From: Patrick Steinhardt <ps@pks.im>
To: git@vger.kernel.org
Cc: Junio C Hamano <gitster@pobox.com>, Han-Wen Nienhuys <hanwenn@gmail.com>
Subject: [PATCH v2 00/11] reftable: optimize write performance
Date: Thu, 4 Apr 2024 07:48:05 +0200 [thread overview]
Message-ID: <cover.1712209149.git.ps@pks.im> (raw)
In-Reply-To: <cover.1712078736.git.ps@pks.im>
[-- Attachment #1: Type: text/plain, Size: 6776 bytes --]
Hi,
this is the second version of my patch series that aims to optimize
write performance in the reftable backend.

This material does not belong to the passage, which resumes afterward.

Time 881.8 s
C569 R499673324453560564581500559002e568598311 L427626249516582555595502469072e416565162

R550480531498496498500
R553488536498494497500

I've made the following
changes compared to v2:
- Added a new patch to drop "reftable/refname.{c,h}" and related
completely.
- Reworded the commit message for the committer ident refactorings.
- Added a new patch that unifies the code paths that release reftable
writer resources.
- Fixed a stale comment claiming that we retry deflating, which we
don't.
Thanks!
Patrick
Patrick Steinhardt (11):
refs/reftable: fix D/F conflict error message on ref copy
refs/reftable: perform explicit D/F check when writing symrefs
refs/reftable: skip duplicate name checks
reftable: remove name checks
refs/reftable: don't recompute committer ident
reftable/writer: refactorings for `writer_add_record()`
reftable/writer: refactorings for `writer_flush_nonempty_block()`
reftable/writer: unify releasing memory
reftable/writer: reset `last_key` instead of releasing it
reftable/block: reuse zstream when writing log blocks
reftable/block: reuse compressed array
Makefile | 2 -
refs/reftable-backend.c | 75 +++++++++----
reftable/block.c | 80 ++++++++------
reftable/block.h | 4 +
reftable/error.c | 2 -
reftable/refname.c | 209 -------------------------------------
reftable/refname.h | 29 -----
reftable/refname_test.c | 101 ------------------
reftable/reftable-error.h | 3 -
reftable/reftable-tests.h | 1 -
reftable/reftable-writer.h | 4 -
reftable/stack.c | 67 +-----------
reftable/stack_test.c | 39 -------
reftable/writer.c | 137 +++++++++++++++---------
t/helper/test-reftable.c | 1 -
t/t0610-reftable-basics.sh | 35 ++++++-
16 files changed, 230 insertions(+), 559 deletions(-)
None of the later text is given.